Okay, so you keep taking this to a personal level. Meaning singular gamer. You can't do that when talking about metrics and a massively multiplayer game. Destiny (the thing we are talking about) uses metrics because it's one of the few tools you can use to rationally figure out how much people are having fun in a game…

This is not true. You cannot measure fun. A metric can only measure something tangible like "Players use this weapon most" or "tons of people are dying here". There is no "fun had" stat that can be collected.

Thanks for using an example apart from what we were already talking about where I had to google it. I'm assuming you are talking about "Super Street Fighter II Turbo"? If so, that says that it was released in 1994... Yeah, of course you wouldn't need metrics for that game. It's literally a two person on a single TV fighting game.

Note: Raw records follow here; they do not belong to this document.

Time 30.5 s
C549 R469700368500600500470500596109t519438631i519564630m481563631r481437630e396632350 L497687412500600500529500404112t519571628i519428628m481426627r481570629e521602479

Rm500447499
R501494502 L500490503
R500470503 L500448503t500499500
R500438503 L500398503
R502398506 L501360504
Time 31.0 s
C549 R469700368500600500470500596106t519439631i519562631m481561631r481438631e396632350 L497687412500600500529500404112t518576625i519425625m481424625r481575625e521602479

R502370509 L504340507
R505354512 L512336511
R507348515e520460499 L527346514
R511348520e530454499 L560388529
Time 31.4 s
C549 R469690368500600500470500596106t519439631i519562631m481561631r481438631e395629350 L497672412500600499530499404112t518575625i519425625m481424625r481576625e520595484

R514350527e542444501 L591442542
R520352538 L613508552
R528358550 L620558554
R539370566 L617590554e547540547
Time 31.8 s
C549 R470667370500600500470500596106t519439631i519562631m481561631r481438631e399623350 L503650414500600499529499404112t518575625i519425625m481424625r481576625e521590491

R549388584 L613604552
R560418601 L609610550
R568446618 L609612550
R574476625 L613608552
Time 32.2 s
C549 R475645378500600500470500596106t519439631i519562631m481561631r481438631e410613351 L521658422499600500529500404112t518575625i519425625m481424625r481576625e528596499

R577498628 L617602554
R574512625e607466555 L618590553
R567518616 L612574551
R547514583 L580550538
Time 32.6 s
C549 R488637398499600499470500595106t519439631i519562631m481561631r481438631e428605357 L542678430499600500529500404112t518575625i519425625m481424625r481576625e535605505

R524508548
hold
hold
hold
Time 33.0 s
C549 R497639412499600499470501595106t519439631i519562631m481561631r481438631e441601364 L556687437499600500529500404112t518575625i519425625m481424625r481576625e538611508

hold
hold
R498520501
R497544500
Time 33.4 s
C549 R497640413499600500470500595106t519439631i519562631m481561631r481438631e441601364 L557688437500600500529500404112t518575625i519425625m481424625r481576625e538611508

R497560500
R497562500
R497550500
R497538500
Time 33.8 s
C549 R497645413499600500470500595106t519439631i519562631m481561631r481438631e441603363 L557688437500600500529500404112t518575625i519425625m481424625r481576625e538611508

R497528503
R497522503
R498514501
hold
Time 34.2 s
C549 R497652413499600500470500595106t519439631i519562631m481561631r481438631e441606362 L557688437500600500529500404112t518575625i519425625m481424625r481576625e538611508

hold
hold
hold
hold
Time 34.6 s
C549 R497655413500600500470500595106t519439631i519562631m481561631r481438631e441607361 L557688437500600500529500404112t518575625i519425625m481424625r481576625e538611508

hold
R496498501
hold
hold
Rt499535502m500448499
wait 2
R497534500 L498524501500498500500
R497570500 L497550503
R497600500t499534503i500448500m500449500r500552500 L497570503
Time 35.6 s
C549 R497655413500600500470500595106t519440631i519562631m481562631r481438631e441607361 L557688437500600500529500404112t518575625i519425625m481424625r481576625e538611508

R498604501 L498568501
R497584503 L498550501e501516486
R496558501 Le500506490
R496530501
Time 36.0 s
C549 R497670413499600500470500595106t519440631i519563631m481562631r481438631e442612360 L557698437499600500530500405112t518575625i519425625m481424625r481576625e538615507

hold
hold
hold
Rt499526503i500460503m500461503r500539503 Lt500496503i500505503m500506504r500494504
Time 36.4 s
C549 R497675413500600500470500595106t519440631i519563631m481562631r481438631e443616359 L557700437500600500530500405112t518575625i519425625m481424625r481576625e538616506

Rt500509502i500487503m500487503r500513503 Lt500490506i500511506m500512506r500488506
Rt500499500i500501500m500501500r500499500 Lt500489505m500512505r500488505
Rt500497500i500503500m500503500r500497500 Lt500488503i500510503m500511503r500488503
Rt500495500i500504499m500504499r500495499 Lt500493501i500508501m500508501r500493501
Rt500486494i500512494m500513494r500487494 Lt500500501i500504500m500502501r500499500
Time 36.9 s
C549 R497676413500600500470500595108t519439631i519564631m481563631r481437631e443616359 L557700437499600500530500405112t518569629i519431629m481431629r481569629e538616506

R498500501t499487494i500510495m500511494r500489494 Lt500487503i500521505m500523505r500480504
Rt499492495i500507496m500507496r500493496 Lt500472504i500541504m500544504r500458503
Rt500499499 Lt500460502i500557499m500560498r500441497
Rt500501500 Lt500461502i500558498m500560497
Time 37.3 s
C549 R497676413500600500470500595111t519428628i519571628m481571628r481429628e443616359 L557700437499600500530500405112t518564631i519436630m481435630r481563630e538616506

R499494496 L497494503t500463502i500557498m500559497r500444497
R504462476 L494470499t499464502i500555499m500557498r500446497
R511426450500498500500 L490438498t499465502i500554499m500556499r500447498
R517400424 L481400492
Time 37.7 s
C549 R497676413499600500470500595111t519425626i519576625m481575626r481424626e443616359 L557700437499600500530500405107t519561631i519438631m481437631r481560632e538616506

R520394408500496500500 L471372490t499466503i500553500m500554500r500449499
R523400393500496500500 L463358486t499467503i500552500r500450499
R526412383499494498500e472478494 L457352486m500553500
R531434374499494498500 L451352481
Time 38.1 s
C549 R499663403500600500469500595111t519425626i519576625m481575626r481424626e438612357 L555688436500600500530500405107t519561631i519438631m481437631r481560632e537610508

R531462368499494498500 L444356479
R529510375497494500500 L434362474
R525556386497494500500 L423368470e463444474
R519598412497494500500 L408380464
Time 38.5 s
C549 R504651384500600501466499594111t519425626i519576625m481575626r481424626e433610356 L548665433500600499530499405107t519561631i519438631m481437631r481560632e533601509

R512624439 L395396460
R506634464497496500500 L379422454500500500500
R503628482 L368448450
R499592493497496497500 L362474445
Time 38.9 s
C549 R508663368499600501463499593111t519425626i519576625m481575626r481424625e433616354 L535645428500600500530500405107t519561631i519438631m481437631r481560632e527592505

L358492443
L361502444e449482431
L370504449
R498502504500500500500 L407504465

This is not correct. First of all it was arcade only for a long time. It was a game played by a community of players, both in person at arcades, and at tournaments around the world. The reach was just as 'massive'.

Metrics do not measure fun.


I agree, they don't. But metrics are the best way to figure out if something is working out and thus giving your players the most amount of fun.

Think about a weapon in Destiny. The weapon is overrepresented in the metrics. What would you do? Bungie would nerf. But if people presumably want to have fun, doesn't that mean that more people choosing the weapon indicates they find the weapon most fun? So if you nerf, you remove fun. Is it overpowered? The metric can't really even tell you that. You have to play it and find out what makes the weapon fun to use. And that is entirely experiential.

The games that interest me the most, that entertain me, that wow me, that make me remember them, all have a personal touch. Designing by metrics rounds that out to mediocrity. The best games have personality, not consensus. We value art for it's originality. For what's unexpected and unusual in a pleasurable way.